Here are some of the issues with traditional milestone reviews (especially in Acquisitions) as I have experienced them in the past:
- They are very hard to schedule for in-person meetings
- Engineers and other involved parties rarely review the documents ahead of time
- Decision makers never review the documents, always relying on the engineers or involved parties
- Do VTCs do a better job because it alleviates scheduling challenges?
- Would web meetings be better?
- How about a purely electronic concurrence?
- Can government infrastructure accommodate more “virtual” reviews?
I’ll try and go into a little more detail about each.
Scheduling is always an issue in a challenging operational environment, especially because milestone review require sign-off from stakeholders, several of which are typically an executive of some type. Getting the right people in the same room alone is a major stumbling block.
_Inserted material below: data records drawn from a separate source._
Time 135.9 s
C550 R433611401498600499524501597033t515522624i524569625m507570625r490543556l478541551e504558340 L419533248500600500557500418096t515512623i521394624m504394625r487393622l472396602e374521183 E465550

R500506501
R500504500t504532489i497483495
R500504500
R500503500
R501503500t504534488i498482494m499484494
The necessary reviews of documents presents at least two major challenges:
- First being people actually reviewing documents. In several government agencies I’ve worked with the executive stakeholder had some underling do this for them, and got a yea or nah notice ahead of time. This actually worked somewhat well, but during debates of issues made it clear the voter had little knowledge of the issues at hand.
- If you have a May 27th milestone review, you might have to get deliverables produced and distributed 2 weeks ahead of time. If you have to do several pre-release reviews and approvals, you could be required to produce a final deliverable a month to six weeks before the review.
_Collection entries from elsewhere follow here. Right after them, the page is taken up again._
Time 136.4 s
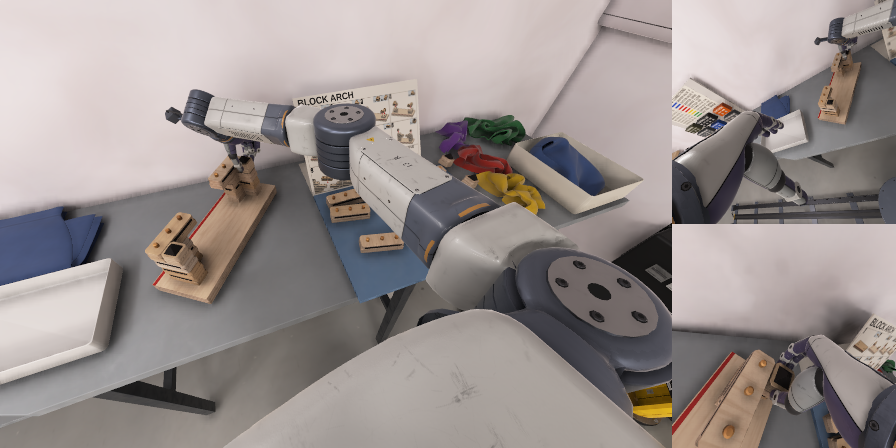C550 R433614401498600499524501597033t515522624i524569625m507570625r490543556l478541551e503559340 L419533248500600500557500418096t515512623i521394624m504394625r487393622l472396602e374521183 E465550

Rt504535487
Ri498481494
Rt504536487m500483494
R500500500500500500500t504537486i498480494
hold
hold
VTCs can help with colocation for review purposes, by enabling people to be in different facilities or even regions of the country. But often times the collaboration isn’t the same, and the lack of simple tools for VTC at each person’s office or desk complicates matters.
Web meetings are solid idea in many government entities when the nature of their work is not of a classified nature, but all my clients are in the Intelligence Community and we’re just not there yet with web meetings on those specific networks.
I have seen as a contractor on a few contracts where electronic reviews and “signatures” were done totally via a coordination system. This seemed fairly productive and useful, but not widely done in my experience.
And several of the last items point to the government infrastructure often times being a limiting factor. Finding a conference room in a government building alone these days is nearly impossible. Let alone having enough bandwidth and feature rich tools for collaboration
What do those on GovLoop think? Are there any ways you’ve found to improve milestone reviews?